Nath skinął głową w odpowiedzi.
- Czy sądzisz, że mógłbym cię skrzywdzić? - padło kolejne pytanie.
Tym razem malec myślał trochę dłużej. Ostatecznie pokręcił głową przecząco.
- Dlaczego? Dlaczego nie miałbym cię skrzywdzić? - mężczyzna wydawał się zafascynowany odpowiedzią chłopca.
- Tata nie pozwoli. - powiedział cichutko, ale pewnie Nathaniel.
Niosący Światło roześmiał się głośno odrzucając głowę do tyłu.
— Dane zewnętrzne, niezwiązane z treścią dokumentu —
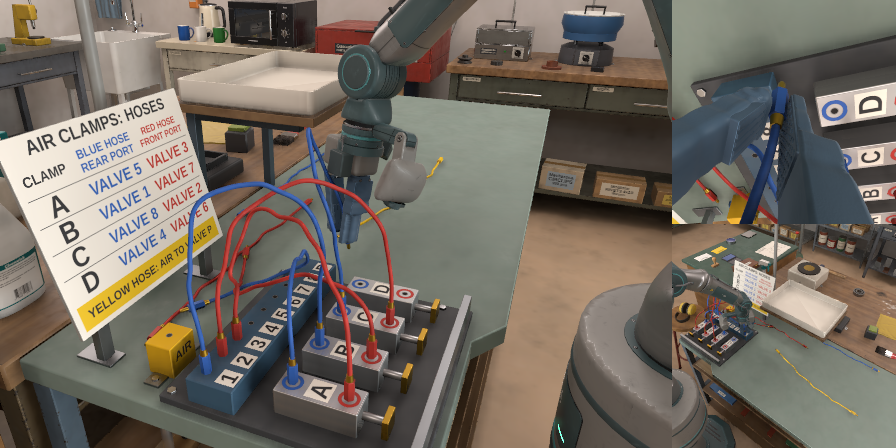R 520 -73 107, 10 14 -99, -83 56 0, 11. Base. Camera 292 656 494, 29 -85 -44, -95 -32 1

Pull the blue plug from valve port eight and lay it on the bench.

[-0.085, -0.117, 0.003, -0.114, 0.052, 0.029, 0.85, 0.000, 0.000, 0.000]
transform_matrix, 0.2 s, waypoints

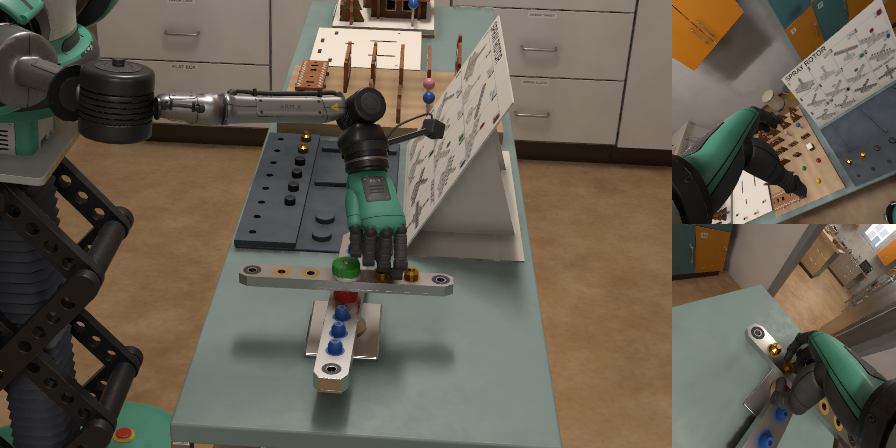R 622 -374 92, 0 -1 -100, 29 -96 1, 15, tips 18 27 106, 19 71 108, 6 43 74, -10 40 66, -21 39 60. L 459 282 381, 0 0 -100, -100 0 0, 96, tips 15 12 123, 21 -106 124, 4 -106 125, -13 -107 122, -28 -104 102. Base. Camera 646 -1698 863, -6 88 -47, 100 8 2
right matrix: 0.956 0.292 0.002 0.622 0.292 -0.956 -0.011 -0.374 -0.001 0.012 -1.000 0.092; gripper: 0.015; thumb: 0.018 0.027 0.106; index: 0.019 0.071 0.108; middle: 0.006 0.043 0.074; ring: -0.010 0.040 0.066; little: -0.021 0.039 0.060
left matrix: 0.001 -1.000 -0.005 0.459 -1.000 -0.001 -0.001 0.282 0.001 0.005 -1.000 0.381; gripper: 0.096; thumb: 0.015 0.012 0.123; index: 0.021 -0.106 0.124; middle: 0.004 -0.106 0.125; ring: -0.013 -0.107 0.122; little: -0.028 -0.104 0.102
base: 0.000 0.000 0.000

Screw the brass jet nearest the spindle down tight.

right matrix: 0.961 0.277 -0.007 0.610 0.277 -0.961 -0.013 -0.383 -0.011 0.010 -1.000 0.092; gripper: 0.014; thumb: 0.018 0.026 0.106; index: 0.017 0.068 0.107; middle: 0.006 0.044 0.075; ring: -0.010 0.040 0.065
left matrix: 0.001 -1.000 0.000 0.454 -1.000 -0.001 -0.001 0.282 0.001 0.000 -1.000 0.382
- To mądry chłopiec, który nie boi się mnie tak jak Anastasie i nie ufa mi jak Xavier. - mężczyzna przeniósł spojrzenie z chłopca na mnie. - Ofiarowuję mu moje błogosławieństwo, jako przyszłej głowie Upadłego Rodu.
Były Anioł pochylił się nad moim synem i na jego czole złożył lekki pocałunek, a następnie rozpłynął się w powietrzu bez słowa.